The point is, you and Apple are two different men, you are not clones of each other. The way Bee's body responds in an encounter with Apple, is not "better" than the way his body responds to you, it is just different. Maybe with Apple it is more erotic. With you it may be more emotional.

Just some thoughts,
Kevin T.
 
I'm sorry you struggle.

But yet, I’m not convinced, mainly because when we are having sex, I feel like Apple & Bee are just more into each other. Every time they kiss, Bee has a full erection and gets pretty wet and stuff. I can tell that he’s turned on, which is fair enough.

Is this group sex? You know group sex is not a requirement in polyamory, right? It is a thing of its own. And if it's making you compare and get upset maybe it's ok not to do that any more.

But it just bothers me. If I want to believe that he loves me and Apple equally, then shouldn’t his body react in that way?

Why? You are not a clone of Apple. How Bee responds to sharing sex when it is (Bee + You) can be different from how Bee responds to sharing sex when it is (Bee + Apple.)
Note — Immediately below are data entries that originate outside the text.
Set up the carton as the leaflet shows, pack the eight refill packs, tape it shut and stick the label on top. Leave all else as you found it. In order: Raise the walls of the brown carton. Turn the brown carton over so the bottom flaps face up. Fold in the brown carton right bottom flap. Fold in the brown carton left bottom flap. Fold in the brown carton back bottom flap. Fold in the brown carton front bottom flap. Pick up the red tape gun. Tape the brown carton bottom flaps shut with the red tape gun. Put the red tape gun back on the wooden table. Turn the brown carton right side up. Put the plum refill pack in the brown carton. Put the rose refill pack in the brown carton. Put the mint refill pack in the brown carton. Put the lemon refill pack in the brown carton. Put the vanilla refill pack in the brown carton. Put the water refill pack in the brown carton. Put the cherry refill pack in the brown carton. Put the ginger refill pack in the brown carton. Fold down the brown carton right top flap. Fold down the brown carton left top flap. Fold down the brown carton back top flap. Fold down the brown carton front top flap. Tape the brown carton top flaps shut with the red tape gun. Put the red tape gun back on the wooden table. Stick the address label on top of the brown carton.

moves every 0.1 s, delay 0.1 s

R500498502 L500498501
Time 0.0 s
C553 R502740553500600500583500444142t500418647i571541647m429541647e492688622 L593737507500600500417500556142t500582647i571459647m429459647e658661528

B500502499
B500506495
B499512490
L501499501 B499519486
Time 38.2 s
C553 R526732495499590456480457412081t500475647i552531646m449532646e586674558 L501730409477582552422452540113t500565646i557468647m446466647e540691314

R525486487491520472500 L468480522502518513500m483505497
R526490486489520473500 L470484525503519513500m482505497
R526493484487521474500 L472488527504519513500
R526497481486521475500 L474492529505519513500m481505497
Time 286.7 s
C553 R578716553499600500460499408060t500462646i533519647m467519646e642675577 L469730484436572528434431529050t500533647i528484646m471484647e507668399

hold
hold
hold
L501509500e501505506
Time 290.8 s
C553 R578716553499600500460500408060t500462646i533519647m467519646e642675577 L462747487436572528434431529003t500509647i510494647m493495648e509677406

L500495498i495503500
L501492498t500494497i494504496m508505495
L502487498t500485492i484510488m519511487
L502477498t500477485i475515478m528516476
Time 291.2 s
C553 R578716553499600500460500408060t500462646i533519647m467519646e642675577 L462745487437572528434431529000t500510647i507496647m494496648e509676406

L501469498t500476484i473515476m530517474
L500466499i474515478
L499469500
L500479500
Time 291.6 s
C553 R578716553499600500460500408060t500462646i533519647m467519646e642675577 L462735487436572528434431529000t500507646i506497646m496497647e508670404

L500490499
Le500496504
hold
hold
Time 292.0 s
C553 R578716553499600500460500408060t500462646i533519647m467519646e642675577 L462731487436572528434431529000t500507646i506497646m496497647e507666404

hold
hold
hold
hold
Why are you in competition with Apple? Can't it just be Bee that loves you, and also loves Apple?

My anxiety has always risen from the feeling that Bee loves Apple more than me, and is only with me because of Apple.

Well... are you with Bee only because of Apple?

What do you need so you can stop thinking Bee is only with you because of Apple, and instead start thinking Bee is with you because of YOU? Are you able to articulate it?